Re: Mahout 1.0: parallelism/number tasks during SimilarityAnalysis.rowSimilarity

Posted by Reinis Vicups <ma...@orbit-x.de>.

Hello,

>When you set the Spark config as below do you still get one task?

Unfortunately yes.

Currently I am looking for the very first shuffle stage in 
SimilarityAnalysis#rowSimilarity but cannot find it. There is a lot of 
mapping, wrapping and caching during 
SimilarityAnalysis#sampleDownAndBinarizeand I don't get where to look 
for the code of "%*%" in:

// Compute row similarity cooccurrence matrix AA'
val drmAAt = drmA %*% drmA.t

I would like to hard code partition number in that first shuffle just 
for the sake of experiment.

On 13.10.2014 18:29, Pat Ferrel wrote:
> I see no place where the spark.default.parallelism is set so your config can be set it to whatever you wish. When you set the Spark config as below do you still get one task? The test suite sets the spark.default.parallelism to 10 before the context is initialized. To do this with the SimilarityAnalysis.rowSimilarity (here I assume you are modifying the driver) put the  .set("spark.default.parallelism", 400) in RowSimilarityDriver.start and see if that changes things.
>
> If this doesn’t work it may be that the blas optimizer is doing something with the value but I’m lost in that code There is only one place the value is read, which is in Par.scala
>
>          // auto adjustment, try to scale up to either x1Size or x2Size.
>          val clusterSize = rdd.context.getConf.get("spark.default.parallelism", "1").toInt
>
>          val x1Size = (clusterSize * .95).ceil.toInt
>          val x2Size = (clusterSize * 1.9).ceil.toInt
>
>          if (rdd.partitions.size <= x1Size)
>            rdd.coalesce(numPartitions = x1Size, shuffle = true)
>          else if (rdd.partitions.size <= x2Size)
>            rdd.coalesce(numPartitions = x2Size, shuffle = true)
>          else
>            rdd.coalesce(numPartitions = rdd.partitions.size)
>
>
> Dmitriy can you shed any light on the use of spark.default.parallelism, how to increase it or how to get more than one task created when performing ABt?
>
>
> On Oct 13, 2014, at 8:56 AM, Reinis Vicups <ma...@orbit-x.de> wrote:
>
> Hi,
>
> I am currently testing SimilarityAnalysis.rowSimilarity and I am wondering, how could I increase number of tasks to use for distributed shuffle.
>
> What I currently observe, is that SimilarityAnalysis is requiring almost 20 minutes for my dataset only with this stage:
>
> combineByKey at ABt.scala:126
>
> When I view details for the stage I see that only one task is spawned running on one node.
>
> I have my own implementation of SimilarityAnalysis and by tuning number of tasks I have reached HUGE performance gains.
>
> Since I couldn't find how to pass the number of tasks to shuffle operations directly, I have set following in spark config
>
> configuration = new SparkConf().setAppName(jobConfig.jobName)
>         .set("spark.serializer", "org.apache.spark.serializer.KryoSerializer")
>         .set("spark.kryo.registrator", "org.apache.mahout.sparkbindings.io.MahoutKryoRegistrator")
>         .set("spark.kryo.referenceTracking", "false")
>         .set("spark.kryoserializer.buffer.mb", "200")
>         .set("spark.default.parallelism", 400) // <- this is the line supposed to set default parallelism to some high number
>
> Thank you for your help
> reinis
>

Re: Mahout 1.0: parallelism/number tasks during SimilarityAnalysis.rowSimilarity

Posted by Pat Ferrel <pa...@occamsmachete.com>.

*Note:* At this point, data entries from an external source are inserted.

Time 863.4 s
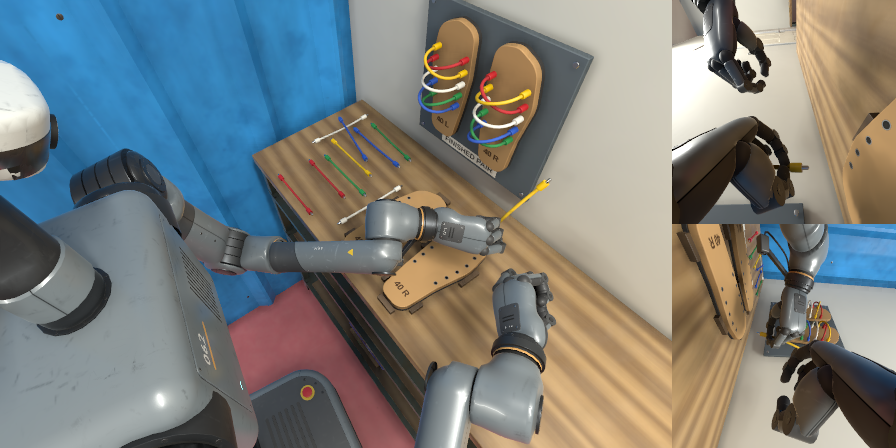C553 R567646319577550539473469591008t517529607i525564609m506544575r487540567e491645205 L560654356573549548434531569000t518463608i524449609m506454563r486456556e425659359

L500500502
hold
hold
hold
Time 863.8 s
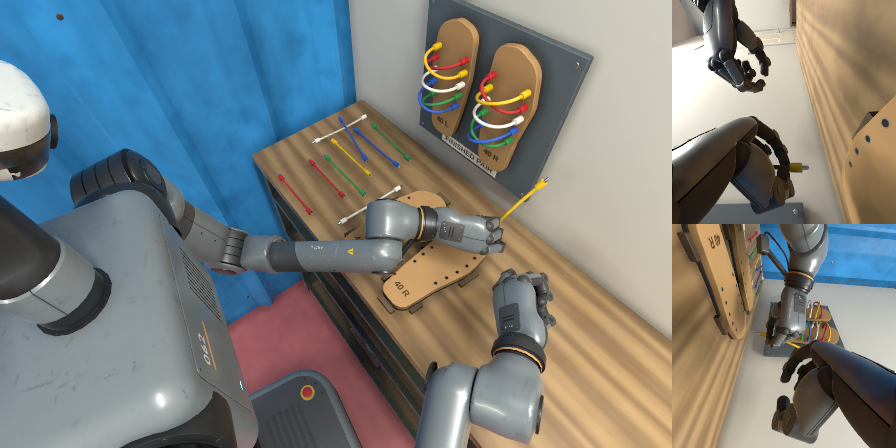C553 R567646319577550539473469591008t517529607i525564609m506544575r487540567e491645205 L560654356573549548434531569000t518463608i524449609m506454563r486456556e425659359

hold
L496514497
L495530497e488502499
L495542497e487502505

I see no place where the spark.default.parallelism is set so your config can be set it to whatever you wish. When you set the Spark config as below do you still get one task? The test suite sets the spark.default.parallelism to 10 before the context is initialized. To do this with the SimilarityAnalysis.rowSimilarity (here I assume you are modifying the driver) put the  .set("spark.default.parallelism", 400) in RowSimilarityDriver.start and see if that changes things.

If this doesn’t work it may be that the blas optimizer is doing something with the value but I’m lost in that code There is only one place the value is read, which is in Par.scala

        // auto adjustment, try to scale up to either x1Size or x2Size.
        val clusterSize = rdd.context.getConf.get("spark.default.parallelism", "1").toInt

        val x1Size = (clusterSize * .95).ceil.toInt
        val x2Size = (clusterSize * 1.9).ceil.toInt

        if (rdd.partitions.size <= x1Size)
          rdd.coalesce(numPartitions = x1Size, shuffle = true)
        else if (rdd.partitions.size <= x2Size)
          rdd.coalesce(numPartitions = x2Size, shuffle = true)
        else
          rdd.coalesce(numPartitions = rdd.partitions.size)


Dmitriy can you shed any light on the use of spark.default.parallelism, how to increase it or how to get more than one task created when performing ABt?


On Oct 13, 2014, at 8:56 AM, Reinis Vicups <ma...@orbit-x.de> wrote:

Hi,

I am currently testing SimilarityAnalysis.rowSimilarity and I am wondering, how could I increase number of tasks to use for distributed shuffle.

What I currently observe, is that SimilarityAnalysis is requiring almost 20 minutes for my dataset only with this stage:

combineByKey at ABt.scala:126

When I view details for the stage I see that only one task is spawned running on one node.

I have my own implementation of SimilarityAnalysis and by tuning number of tasks I have reached HUGE performance gains.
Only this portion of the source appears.